Le projet avait été annoncé le 27 juin par le président de la MSA, Gérard Pelhate, lors de l’assemblée générale de l’organisme. Une semaine plus tard, le dispositif est validé : le conseil d’administration de la Caisse centrale de la Mutualité sociale agricole (MSA) a approuvé le 5 juillet, à l’unanimité, les propositions du comité de protection sociale des non-salariés. Elles concernent la mise en place d’un dispositif obligatoire destiné à prendre en charge les arrêts de travail liés à une maladie ou à un accident de la vie privée des chefs d’exploitation ou d’entreprise agricole, des collaborateurs et aides familiaux, moyennant une cotisation forfaitaire de 280 euros par an pour les chefs d’exploitation et de 140 euros pour les collaborateurs et aides familiaux. Ce nouveau dispositif prévoit une indemnité journalière forfaitaire de 48 euros pour un chef d’exploitation et de 24 euros pour un collaborateur ou un aide familial, à l’expiration d’un délai de carence de 14 jours. En cas d’affection longue durée (ALD), d’interruptions de travail ou de soins continus de plus de 6 mois, la personne concernée peut en disposer pendant trois ans maximum. Pour les affections hors ALD ou ayant une durée inférieure à 6 mois, cette période est de 360 jours sur trois ans.
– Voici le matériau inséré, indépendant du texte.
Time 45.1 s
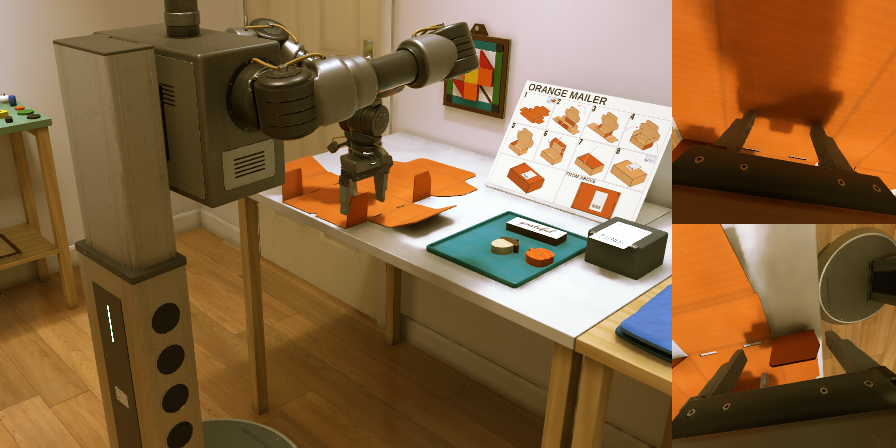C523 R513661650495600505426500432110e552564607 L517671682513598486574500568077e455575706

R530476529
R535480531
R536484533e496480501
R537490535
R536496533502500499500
Dans sa résolution, la MSA exige que la mise en place et la gestion de ce régime lui soient confiées et « appelle l’attention  des pouvoirs publics sur la totale incompréhension que susciterait tout autre choix ».

Indemnité insuffisante, délai de carence trop élevé
C’est sur le montant des indemnités proposées par la MSA que la FNSEA aurait montré ses réticences. La centrale agricole préconiserait 23 euros par jour, le montant actuel de l’indemnité journalière du régime accident du travail. Chez les minoritaires, les attentes sont diamétralement opposées. « Nous aurions voulu que les indemnités correspondent au montant du coup d’un service de remplacement, or on en est loin ! », déplore Bernard Lannes, président de la Coordination rurale. Pour Philippe Collin, porte-parole de la Confédération paysanne, penser ces indemnités en terme de remplacement est fondamental : elles « ne doivent pas être un élément de revenu, mais versées pour un remplacement effectif qui permette de faire tourner l’exploitation », défend-il. Autre point qui dérange les deux représentants syndicaux : le délai de carence de 14 jours. « Je ne vois pas pourquoi un agriculteur a 14 jours de carence, alors qu’un salarié en a 3 », interpelle Bernard Lannes. « C’est dès le premier jour de maladie qu’un agriculteur se retrouve en difficulté pour gérer son exploitation ». Pour Philippe Collin, ce délai est un élément de plus d’inégalité entre agriculteurs. « Les délais de carence peuvent être achetés par des assurances privées », rappelle-t-il. Conséquence : seuls les paysans les plus aisés pourront être couverts convenablement. Malgré cette résolution, la MSA continue donc de partager les minoritaires.
La Mutualité sociale agricole rencontrera le 17 juillet le ministre de l’Agriculture pour exposer notamment son projet.